Capitol Alert

Shriver, Takei, Gwynn, Tower Records founder Russ Solomon selected for California Hall of Fame

Russ Solomon founder of Tower Records, was happy to hear Paul McCartney announced as the first show at Golden 1 Center on May 2, 2016.
Russ Solomon founder of Tower Records, was happy to hear Paul McCartney announced as the first show at Golden 1 Center on May 2, 2016.

Tower Records may have long since shuttered in Sacramento, but the beloved music chain that got its start in the capital is set to go down in California history.

Founder Russ Solomon, who started what would eventually become an international franchise out of the back of his father’s drugstore on Broadway in 1941, is among the 10th class of inductees to the California Hall of Fame, Gov. Jerry Brown, first lady Anne Gust Brown and the California Museum jointly announced Monday.

Other honorees, who will be recognized during a red carpet and induction ceremony at the California Museum on Nov. 30, include movie icon Harrison Ford and Maria Shriver, who established the hall in 2006 when her estranged husband, Arnold Schwarzenegger, was governor of California.

“When we created the Hall of Fame 10 years ago, I never dreamt I would be honored alongside so many people I've been awed by and admire,” Shriver said in a statement. “Like millions of others, I came to California to create my own life and fulfill my dreams. I hope that my course in life might inspire others, just as I've been inspired by California and those who have gone before me.”

The class of 2016 “exemplify the unique and boundless creativity of California,” Brown said in a statement. They are:

▪  Isabel Allende, the acclaimed Chilean author of books such as The House of Spirits, who has lived for decades in Marin County.

▪  Harrison Ford, whose starring roles in franchises such as “Indiana Jones” and “Star Wars” have made him the highest-grossing actor in domestic box office history.

▪  Tony Gwynn, whose 20-season career with the San Diego Padres earned him the nickname “Mr. Padre” and a spot in the Baseball Hall of Fame. He died in 2014 at 54.

▪  Corita Kent, a nun at a Catholic order in Los Angeles who became internationally renowned for her silkscreen art with a socially-conscious focus. She died in 1986 at 67.
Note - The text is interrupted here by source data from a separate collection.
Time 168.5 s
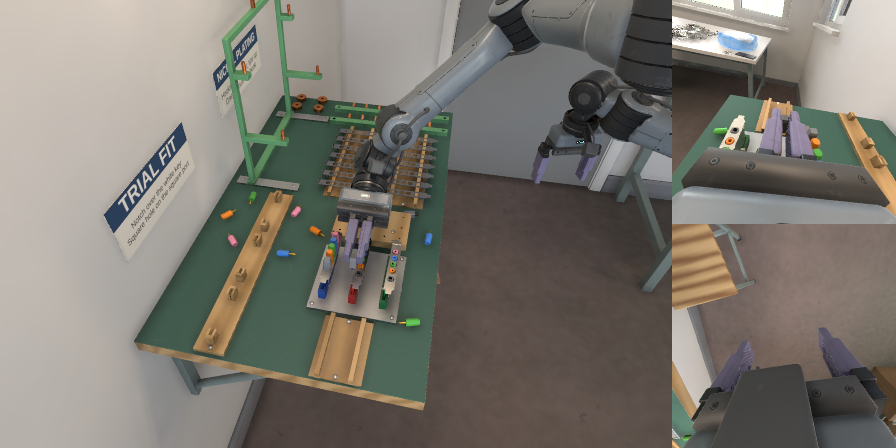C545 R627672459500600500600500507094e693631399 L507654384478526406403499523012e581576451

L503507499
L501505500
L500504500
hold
▪  William J. Perry, former Secretary of Defense under President Bill Clinton, who was educated at Stanford University and worked for decades in Silicon Valley.

▪  Maria Shriver, the first lady of California from 2003 to 2011 and a member of the Kennedy family, who made her own way as a broadcast journalist.

▪  Russ Solomon, a Sacramento native whose Tower Records business empire reached more than 200 stores globally and $1 billion in sales annually at its peak.

▪  George Takei, originator of the “Star Trek” character Sulu, who grew up in Los Angeles before and after his family was sent to the Tule Lake Japanese interment camp during World War II. He now is known as an activist for various causes, including LGBT rights.

“I am a proud second generation Californian, humbled to be honored by a state singular in its beauty, diversity and dynamism,” Takei said in a statement. “To be inducted to join the inspiring trail blazers in the arts, industry, academia, sports and political affairs is an honor beyond words. This is truly the Golden State.”